Everyone liked the dessert, but we thought it really needed a sprinkle of salt.  I used milk chocolate chips, but I think I would have preferred a darker, more bittersweet chocolate, to contrast with the sweet toffee.  Derek disagreed.  On the other hand, Derek claimed he could taste the matzoh even through the toffee and chocolate, but I’m not sure I could.

The texture was nice and crunchy, but the matzohs didn’t look very pretty.  The chocolate chips spread across the top had a matte brown appearance that was simply not attractive.  I think that next time I’ll sprinkled sliced, toasted almonds on top, or coconut, or something else decorative.  Derek said the dessert tasted essentially like a matzoh candy bar, so any type of candy bar ingredient would work well I’d think.

I’d like to make this for Passover, as it was tasty, but it’s not really right for a dessert after a full meal.  It seems more like a snack, or something you’d have with your afternoon tea.

Rating: B+
Derek: A-

Update April 2013: 

This year I more carefully measured the amounts I used, and I added a big pinch of salt and a half teaspoon of vanilla, a la David Lebovitz:

  • 4-6 unsalted matzohs (my cookie sheet fit four matzohs plus a few edges from a fifth matzoh)
  • 1 cup (2 sticks, 230g) unsalted butter
  • 1 cup (215g) firmly packed brown sugar
  • 1/2 tsp. vanilla
  • big pinch of sea salt + flaky sea salt for sprinkling on top
  • 1 cup (160g) chocolate chips or coarsely chopped semi-sweet or bittersweet chocolate
  • 1 cup (80g) toasted sliced almonds (optional)


1. Line a rimmed baking sheet (approximately 11 x 17″, 28 x 42cm) completely with foil, making sure the foil goes up and over the edges.
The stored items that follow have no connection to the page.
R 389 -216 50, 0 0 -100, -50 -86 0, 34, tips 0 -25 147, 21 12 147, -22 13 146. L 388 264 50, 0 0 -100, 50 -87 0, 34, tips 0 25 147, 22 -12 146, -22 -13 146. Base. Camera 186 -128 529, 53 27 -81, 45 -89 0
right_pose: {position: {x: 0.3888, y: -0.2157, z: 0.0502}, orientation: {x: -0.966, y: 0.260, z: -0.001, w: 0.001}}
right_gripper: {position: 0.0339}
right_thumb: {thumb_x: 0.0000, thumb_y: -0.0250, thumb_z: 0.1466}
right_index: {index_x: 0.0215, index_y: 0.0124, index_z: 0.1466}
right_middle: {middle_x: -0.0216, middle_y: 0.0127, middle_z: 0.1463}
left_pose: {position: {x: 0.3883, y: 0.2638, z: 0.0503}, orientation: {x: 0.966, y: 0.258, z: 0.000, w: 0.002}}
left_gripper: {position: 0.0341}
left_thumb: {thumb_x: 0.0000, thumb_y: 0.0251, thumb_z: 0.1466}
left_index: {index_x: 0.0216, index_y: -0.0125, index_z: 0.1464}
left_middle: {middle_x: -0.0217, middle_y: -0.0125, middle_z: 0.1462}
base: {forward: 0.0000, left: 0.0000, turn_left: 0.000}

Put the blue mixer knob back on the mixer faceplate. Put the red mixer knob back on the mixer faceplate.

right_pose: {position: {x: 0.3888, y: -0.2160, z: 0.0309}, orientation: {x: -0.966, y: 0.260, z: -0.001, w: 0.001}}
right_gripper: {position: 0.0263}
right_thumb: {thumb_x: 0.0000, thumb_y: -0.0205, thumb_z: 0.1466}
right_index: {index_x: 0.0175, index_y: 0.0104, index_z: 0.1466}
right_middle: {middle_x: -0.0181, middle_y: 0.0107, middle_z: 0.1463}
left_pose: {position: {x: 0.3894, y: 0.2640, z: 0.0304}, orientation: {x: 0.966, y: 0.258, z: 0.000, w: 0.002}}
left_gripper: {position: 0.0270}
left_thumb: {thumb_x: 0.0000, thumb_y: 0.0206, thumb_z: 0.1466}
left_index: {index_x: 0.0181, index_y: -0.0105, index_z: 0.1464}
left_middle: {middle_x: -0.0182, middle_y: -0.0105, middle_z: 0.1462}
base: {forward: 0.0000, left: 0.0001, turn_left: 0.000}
Cover the foil with a sheet of parchment paper. Preheat the oven to 375F (190C).

2. Line the bottom of the sheet with matzoh, breaking extra pieces as necessary to fill in any spaces.
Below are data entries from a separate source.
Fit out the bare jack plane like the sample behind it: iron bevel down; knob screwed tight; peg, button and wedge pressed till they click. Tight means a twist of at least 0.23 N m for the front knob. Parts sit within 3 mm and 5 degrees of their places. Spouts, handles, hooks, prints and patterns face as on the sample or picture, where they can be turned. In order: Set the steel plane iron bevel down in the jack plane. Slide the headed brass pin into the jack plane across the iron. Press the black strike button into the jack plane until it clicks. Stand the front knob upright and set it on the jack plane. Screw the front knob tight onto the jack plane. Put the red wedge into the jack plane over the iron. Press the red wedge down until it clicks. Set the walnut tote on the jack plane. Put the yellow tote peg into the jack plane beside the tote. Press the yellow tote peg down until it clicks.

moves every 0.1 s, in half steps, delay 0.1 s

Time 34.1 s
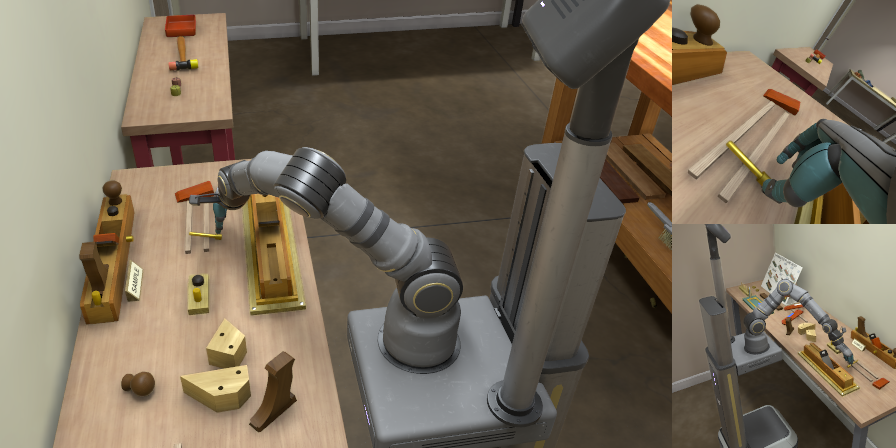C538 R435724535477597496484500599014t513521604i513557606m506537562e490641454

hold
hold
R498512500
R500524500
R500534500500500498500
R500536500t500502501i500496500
3. In a 3-4 quart (3-4l) heavy duty saucepan (note: I used a 2-quart saucepan), melt the butter and brown sugar together, and cook over medium heat, stirring, until the butter is melted and the mixture is beginning to boil. Boil for 3 minutes, stirring constantly. Remove from heat, add the salt and vanilla, and pour over matzoh, spreading with a heatproof spatula.

4. Put the pan in the oven and reduce the heat to 350F (175C) degrees. Bake for 15 minutes. As it bakes, it will bubble up but make sure it’s not burning every once in a while. If it is burning in spots, remove from oven and reduce the heat to 325F (160C), then replace the pan.
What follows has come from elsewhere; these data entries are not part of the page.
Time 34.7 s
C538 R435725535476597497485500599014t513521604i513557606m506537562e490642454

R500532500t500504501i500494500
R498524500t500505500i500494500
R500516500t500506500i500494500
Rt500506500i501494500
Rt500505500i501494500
5. Remove from oven and immediately cover with chocolate chips. Let stand 5 minutes, then spread with an offset spatula.

6. If you wish, sprinkle with toasted almonds (or another favorite nut, toasted and coarsely-chopped), a sprinkle of flaky sea salt, or roasted cocoa nibs. Let cool completely, the break into pieces and store in an airtight container until ready to serve. It should keep well for about one week.

My notes:

I sprinkled the whole thing with fleur de sel, and then topped one quarter with toasted pecan pieces, one quarter with cocoa nibs, one quarter with shredded coconut, and left one quarter plain.  The toppings certainly helps the appearance.  I couldn’t really taste the coconut (the pieces were too small) or the nibs (although they added a nice crunch).  The pecans added a nice nutty flavor, but sometimes fell off.  Next time I’ll add sliced almonds to the last quarter.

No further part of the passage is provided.